What’s my point, beyond letting my wordsmith off leash in the thesaurus park?
I’m afraid I don’t have one. And, further, I assert that I don't have to have one. This requirement to phrase everything in a problem/solution format and to have a logical, empirical, science or faith based explanation for all of it is part and parcel of our disorder.
It just is. You just are. This too shall pass. And not just flatulence. Your life. Your legacy. Your interminable sense of self worth. And that’s just fine. Civilization too shall pass, as all before have and any subsequent will. Acceptance is the only way forward.
OK, I lied. I do have a point. I always have a point. If you can navigate the acceptance of your personal demise, you can navigate acceptance of the collapse of Global Industrial Civilization. Both are, actually, empirically true and inevitable. We can debate timelines. We can debate specific causes. But we can no more debate the functional truth of each reality than we can debate the rising of the sun. It just is.
Moving past the “prove it” stage of endless growth versus inevitable collapse is the same as moving past the “peek-a-boo” stage of toying with your inevitable individual death. At the risk of oversimplifying something so complex, it just is. And that’s OK.

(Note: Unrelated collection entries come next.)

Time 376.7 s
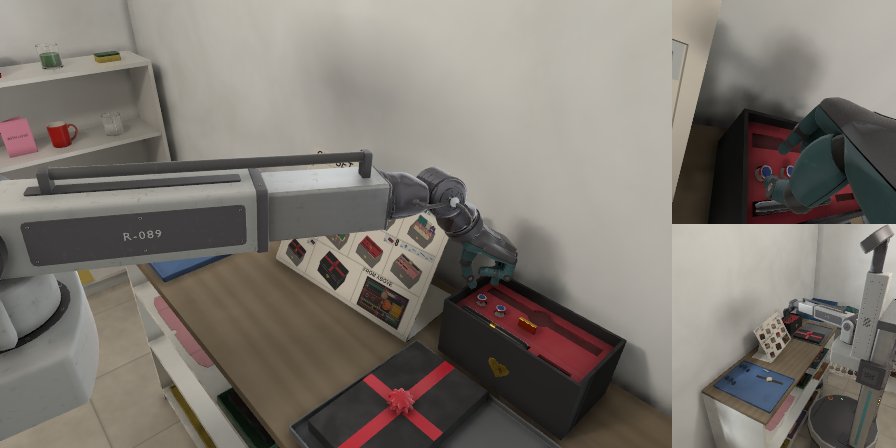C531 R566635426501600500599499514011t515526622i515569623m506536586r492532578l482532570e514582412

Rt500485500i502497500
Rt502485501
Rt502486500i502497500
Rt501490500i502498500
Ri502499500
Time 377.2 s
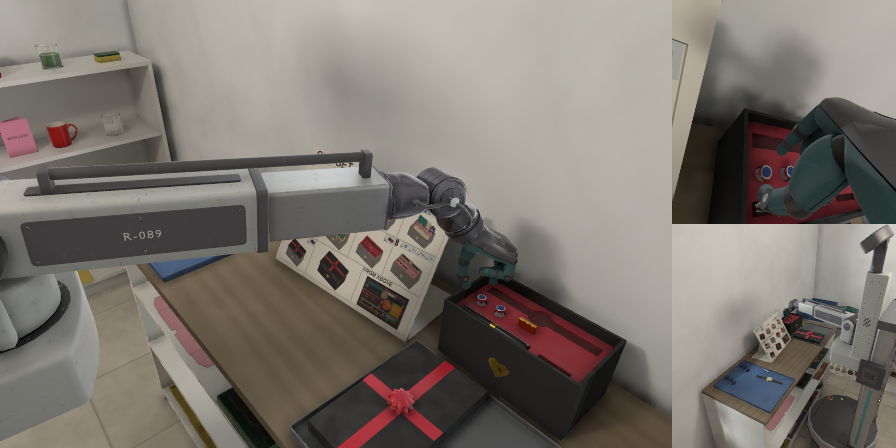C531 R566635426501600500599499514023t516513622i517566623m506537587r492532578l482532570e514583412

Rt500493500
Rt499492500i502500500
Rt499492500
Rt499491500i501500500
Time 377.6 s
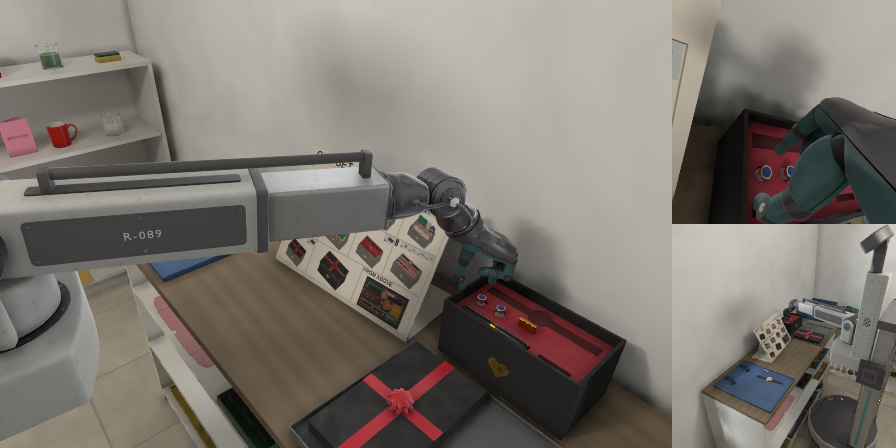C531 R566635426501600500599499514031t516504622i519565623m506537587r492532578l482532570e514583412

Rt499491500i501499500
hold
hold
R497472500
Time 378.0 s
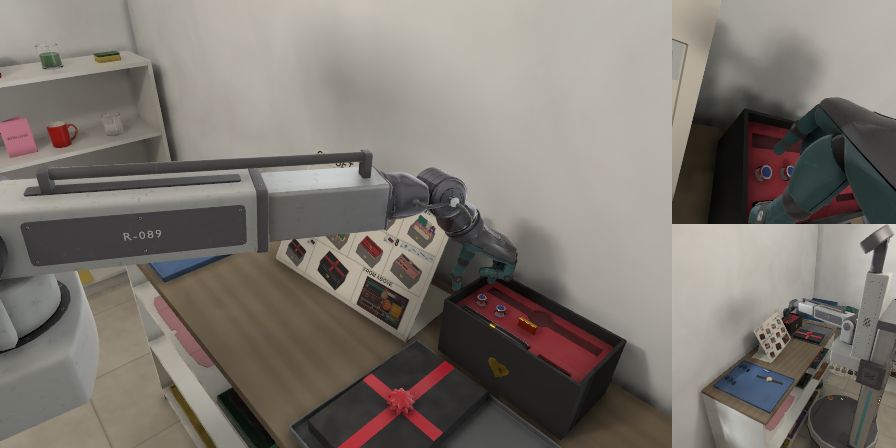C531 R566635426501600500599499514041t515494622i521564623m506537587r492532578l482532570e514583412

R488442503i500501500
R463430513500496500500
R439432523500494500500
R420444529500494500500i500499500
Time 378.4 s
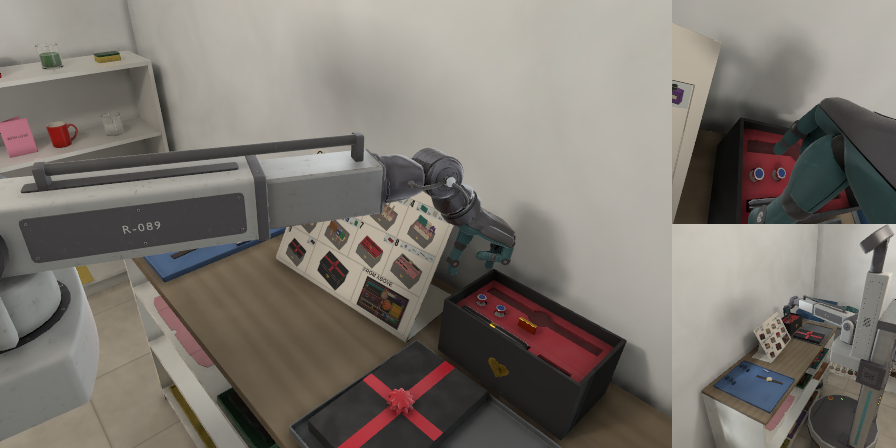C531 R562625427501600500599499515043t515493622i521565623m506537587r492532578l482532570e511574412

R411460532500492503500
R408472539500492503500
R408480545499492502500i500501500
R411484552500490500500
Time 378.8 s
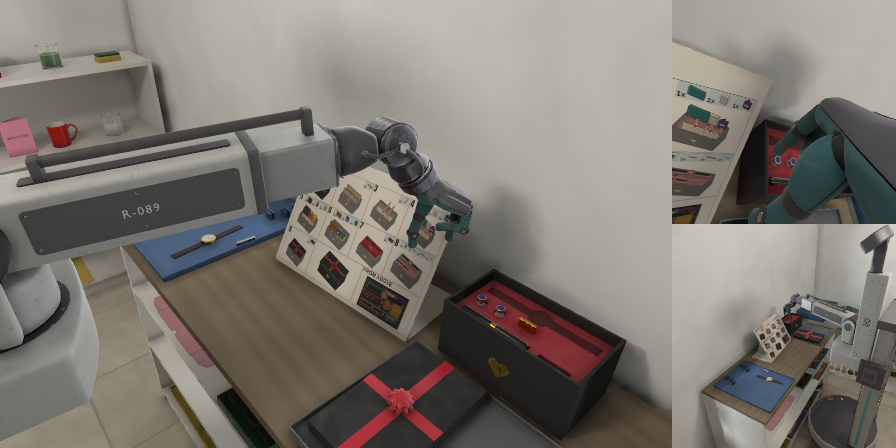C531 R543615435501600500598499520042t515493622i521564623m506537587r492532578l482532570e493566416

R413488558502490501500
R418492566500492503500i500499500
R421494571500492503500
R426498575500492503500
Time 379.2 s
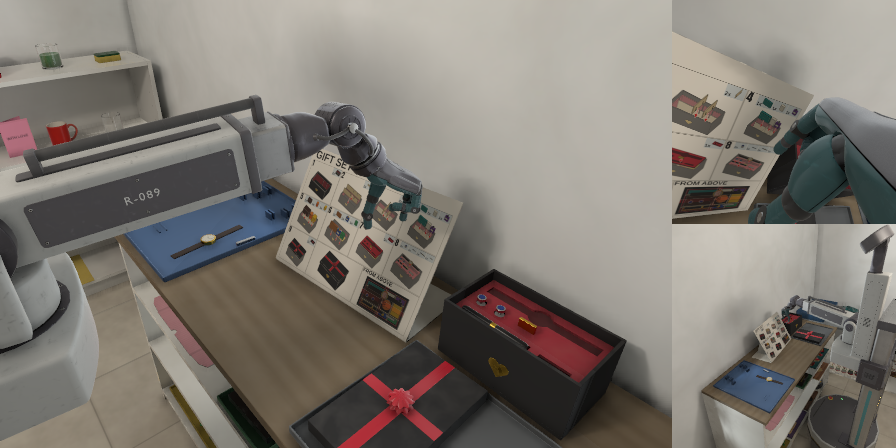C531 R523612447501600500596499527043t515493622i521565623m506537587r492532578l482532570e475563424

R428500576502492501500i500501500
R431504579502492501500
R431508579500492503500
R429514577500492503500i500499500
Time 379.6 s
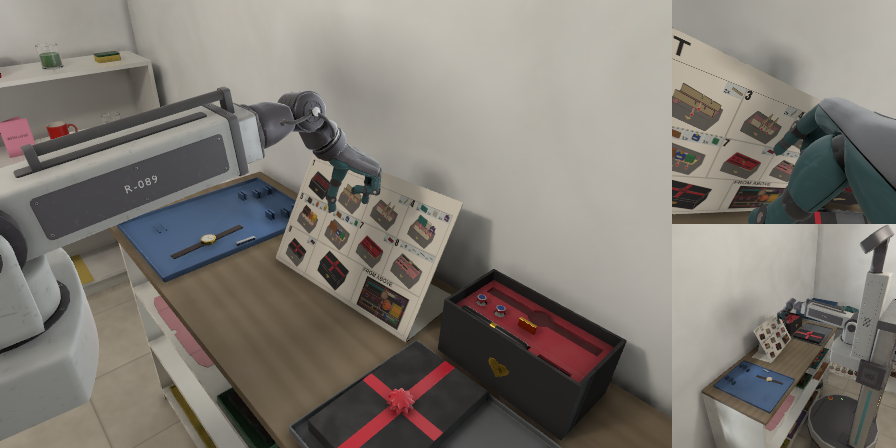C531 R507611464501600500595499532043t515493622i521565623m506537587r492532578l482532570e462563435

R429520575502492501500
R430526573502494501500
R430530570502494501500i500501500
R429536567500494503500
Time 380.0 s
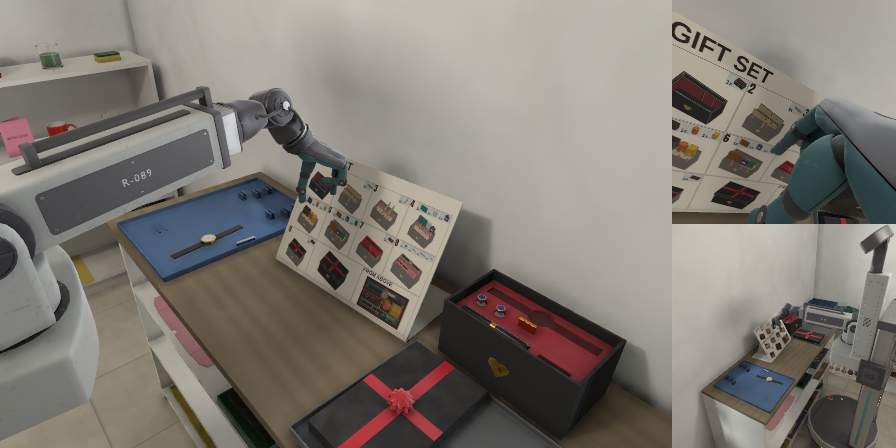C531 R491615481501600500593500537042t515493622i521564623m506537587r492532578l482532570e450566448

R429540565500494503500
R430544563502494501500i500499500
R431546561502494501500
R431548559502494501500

If there is work to do, it begins with acceptance and passing through that unmarked door, closing it behind us, and revealing a new realm of possibilities, informed not by absurd fictions of forever but instead grounded in the reality of now and the truth of the consequences of living.
Lucky bastards we are.
And now the gentlemen relents.
Programming Notes
This isn’t a story of what you should think, it’s a story of what I think. When I sound like I’m lecturing the reader, I’m just talking to my alter ego.
There is not now and never will be a request or option to pay for this content. There is also no space for comments. That’s not because I don’t care what you think. It’s because if you have something to say, I encourage you to write your own commentary somewhere. And leave the comments off. I’m not a pinata, and you shouldn’t be, either.